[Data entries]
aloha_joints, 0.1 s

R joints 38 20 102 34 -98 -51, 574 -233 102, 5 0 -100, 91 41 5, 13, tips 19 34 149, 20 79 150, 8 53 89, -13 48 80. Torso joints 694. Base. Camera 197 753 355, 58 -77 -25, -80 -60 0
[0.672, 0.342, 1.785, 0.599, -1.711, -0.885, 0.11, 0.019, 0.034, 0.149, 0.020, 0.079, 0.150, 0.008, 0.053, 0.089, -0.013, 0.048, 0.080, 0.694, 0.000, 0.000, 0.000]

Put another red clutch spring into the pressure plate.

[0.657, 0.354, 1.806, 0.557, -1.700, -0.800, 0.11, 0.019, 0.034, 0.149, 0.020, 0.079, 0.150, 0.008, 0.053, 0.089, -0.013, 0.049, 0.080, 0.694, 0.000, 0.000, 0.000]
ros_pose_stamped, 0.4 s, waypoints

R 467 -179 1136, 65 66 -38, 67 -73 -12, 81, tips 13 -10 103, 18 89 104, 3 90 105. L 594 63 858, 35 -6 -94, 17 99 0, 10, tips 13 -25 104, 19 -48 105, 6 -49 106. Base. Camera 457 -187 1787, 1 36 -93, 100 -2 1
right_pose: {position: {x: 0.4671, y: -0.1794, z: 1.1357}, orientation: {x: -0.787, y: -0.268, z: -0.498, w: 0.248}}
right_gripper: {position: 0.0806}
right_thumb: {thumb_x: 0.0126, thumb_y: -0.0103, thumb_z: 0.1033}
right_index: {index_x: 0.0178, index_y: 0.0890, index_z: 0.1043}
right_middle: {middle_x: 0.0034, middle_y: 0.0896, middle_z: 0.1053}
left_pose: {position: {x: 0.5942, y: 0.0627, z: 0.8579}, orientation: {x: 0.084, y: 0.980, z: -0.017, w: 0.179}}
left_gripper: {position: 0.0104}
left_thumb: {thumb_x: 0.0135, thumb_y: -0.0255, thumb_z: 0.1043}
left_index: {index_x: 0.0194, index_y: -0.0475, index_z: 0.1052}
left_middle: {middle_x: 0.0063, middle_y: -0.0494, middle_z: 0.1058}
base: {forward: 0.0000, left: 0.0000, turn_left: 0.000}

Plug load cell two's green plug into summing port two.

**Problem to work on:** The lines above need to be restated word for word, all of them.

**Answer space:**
aloha_joints, 0.1 s

R joints 38 20 102 34 -98 -51, 574 -233 102, 5 0 -100, 91 41 5, 13, tips 19 34 149, 20 79 150, 8 53 89, -13 48 80. Torso joints 694. Base. Camera 197 753 355, 58 -77 -25, -80 -60 0
[0.672, 0.342, 1.785, 0.599, -1.711, -0.885, 0.11, 0.019, 0.034, 0.149, 0.020, 0.079, 0.150, 0.008, 0.053, 0.089, -0.013, 0.048, 0.080, 0.694, 0.000, 0.000, 0.000]

Put another red clutch spring into the pressure plate.

[0.657, 0.354, 1.806, 0.557, -1.700, -0.800, 0.11, 0.019, 0.034, 0.149, 0.020, 0.079, 0.150, 0.008, 0.053, 0.089, -0.013, 0.049, 0.080, 0.694, 0.000, 0.000, 0.000]
ros_pose_stamped, 0.4 s, waypoints

R 467 -179 1136, 65 66 -38, 67 -73 -12, 81, tips 13 -10 103, 18 89 104, 3 90 105. L 594 63 858, 35 -6 -94, 17 99 0, 10, tips 13 -25 104, 19 -48 105, 6 -49 106. Base. Camera 457 -187 1787, 1 36 -93, 100 -2 1
right_pose: {position: {x: 0.4671, y: -0.1794, z: 1.1357}, orientation: {x: -0.787, y: -0.268, z: -0.498, w: 0.248}}
right_gripper: {position: 0.0806}
right_thumb: {thumb_x: 0.0126, thumb_y: -0.0103, thumb_z: 0.1033}
right_index: {index_x: 0.0178, index_y: 0.0890, index_z: 0.1043}
right_middle: {middle_x: 0.0034, middle_y: 0.0896, middle_z: 0.1053}
left_pose: {position: {x: 0.5942, y: 0.0627, z: 0.8579}, orientation: {x: 0.084, y: 0.980, z: -0.017, w: 0.179}}
left_gripper: {position: 0.0104}
left_thumb: {thumb_x: 0.0135, thumb_y: -0.0255, thumb_z: 0.1043}
left_index: {index_x: 0.0194, index_y: -0.0475, index_z: 0.1052}
left_middle: {middle_x: 0.0063, middle_y: -0.0494, middle_z: 0.1058}
base: {forward: 0.0000, left: 0.0000, turn_left: 0.000}

Plug load cell two's green plug into summing port two.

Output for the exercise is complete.